31.8. After full investigation into the incident, the report should be sent to the competent court under Section 173 of CRPC (Now Section 193 BNSS). The trial, pursuant to the charge-sheet submitted by the investigating officer, must be concluded expeditiously.
31.9. In the event of death, the next of kin of the alleged criminal/victim must be informed at the earliest.
31.10. Six-monthly statements of all cases where deaths have occurred in police firing must be sent to NHRC by DGPs. It must be ensured that the six-monthly statements reach to NHRC by 15th day of January and July, respectively. The statements may be sent in the following format along with postmortem, inquest and, wherever available, the inquiry reports:
(i) Date and place of occurrence.
(ii) Police station, district.
(iii) Circumstances leading to deaths: (a) Self-defence in encounter. (b) In the course of dispersal of unlawful assembly. (c) In the course of affecting arrest.
(iv) Brief facts of the incident.
(v) Criminal case no.
(vi) Investigating agency.
(vii) Findings of the magisterial inquiry/inquiry by senior officers: (a) disclosing, in particular, names and designation of police officials, if found responsible for the death; and (b) whether use of force was justified and action taken was lawful.
31.11. If on the conclusion of investigation, the materials/evidence having come on record show that death had occurred by use of firearm amounting to offence under IPC (Now BNS), disciplinary action against such officer must be promptly initiated and he be placed under suspension.
31.12. As regards compensation to be granted to the dependants of the victim who suffered death in a police encounter, the scheme provided under Section 357-A of the CRPC (Now Section 396 of the BNSS dealing with Victim Compensation Scheme) must be applied.

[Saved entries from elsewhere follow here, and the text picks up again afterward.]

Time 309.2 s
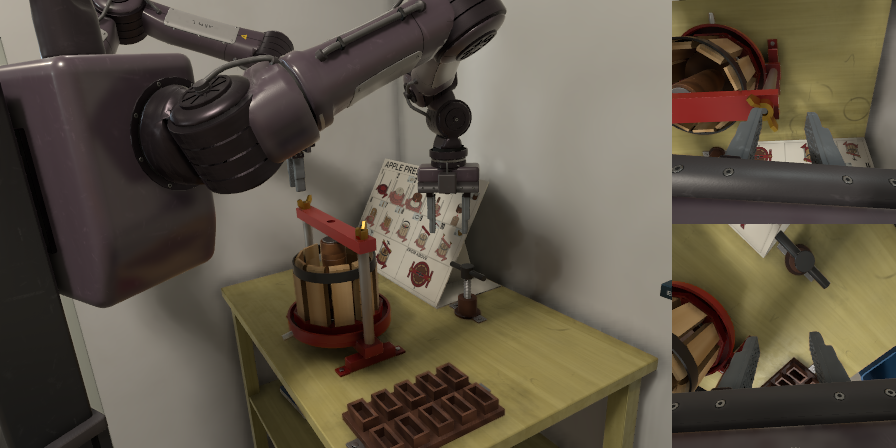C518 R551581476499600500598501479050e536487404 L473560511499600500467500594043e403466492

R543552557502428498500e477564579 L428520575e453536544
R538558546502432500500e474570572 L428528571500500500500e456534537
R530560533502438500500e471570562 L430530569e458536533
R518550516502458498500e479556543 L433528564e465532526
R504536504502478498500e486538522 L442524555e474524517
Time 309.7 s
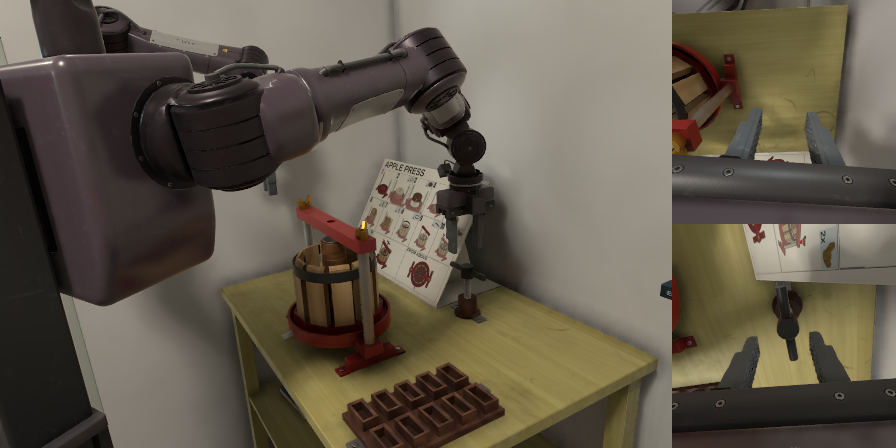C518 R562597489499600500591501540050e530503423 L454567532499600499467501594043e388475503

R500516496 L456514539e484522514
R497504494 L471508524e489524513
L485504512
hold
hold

31.13. The police officer(s) concerned must surrender his/her weapons for forensic and ballistic analysis, including any other material, as required by the investigating team, subject to the rights under Article 20 of the Constitution.

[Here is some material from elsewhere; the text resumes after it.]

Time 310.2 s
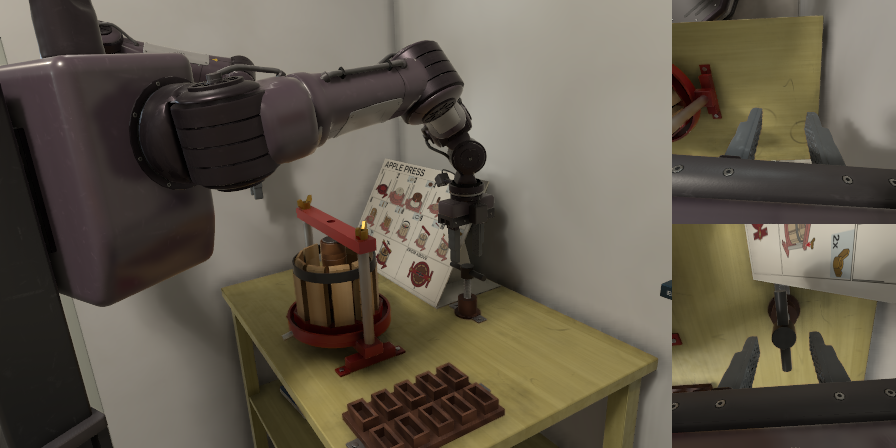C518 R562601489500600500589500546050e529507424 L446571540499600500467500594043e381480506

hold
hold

31.14. An intimation about the incident must also be sent to the police officer’s family and should the family need services of a lawyer/counselling, same must be offered.
31.15. No out-of-turn promotion or instant gallantry rewards shall be bestowed on the officers concerned soon after the occurrence. It must be ensured at all cost that such rewards are given/recommended only when the gallantry of the officers concerned is established beyond doubt.

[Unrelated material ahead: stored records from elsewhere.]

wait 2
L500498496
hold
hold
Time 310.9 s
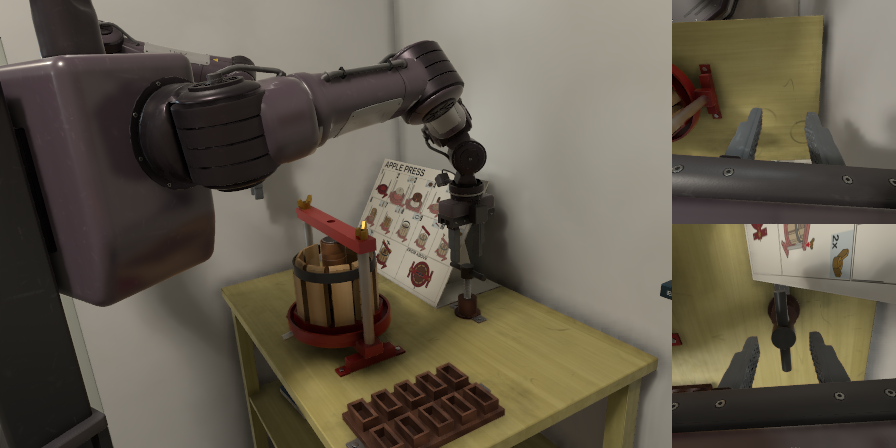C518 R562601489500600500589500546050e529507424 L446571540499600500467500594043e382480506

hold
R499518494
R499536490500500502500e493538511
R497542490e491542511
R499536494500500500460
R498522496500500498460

31.16. If the family of the victim finds that the above procedure has not been followed or there exists a pattern of abuse or lack of independent investigation or impartiality by any of the functionaries as abovementioned, it may make a complaint to the Sessions Judge having territorial jurisdiction over the place of incident. Upon such complaint being made, the Sessions Judge concerned shall look into the merits of the complaint and address the grievances raised therein.
These guidelines were framed to strike a constitutional balance between the legitimate powers of the police and the fundamental right to life guaranteed under Article 21, and continue to operate as mandatory law unless modified by the Supreme Court itself.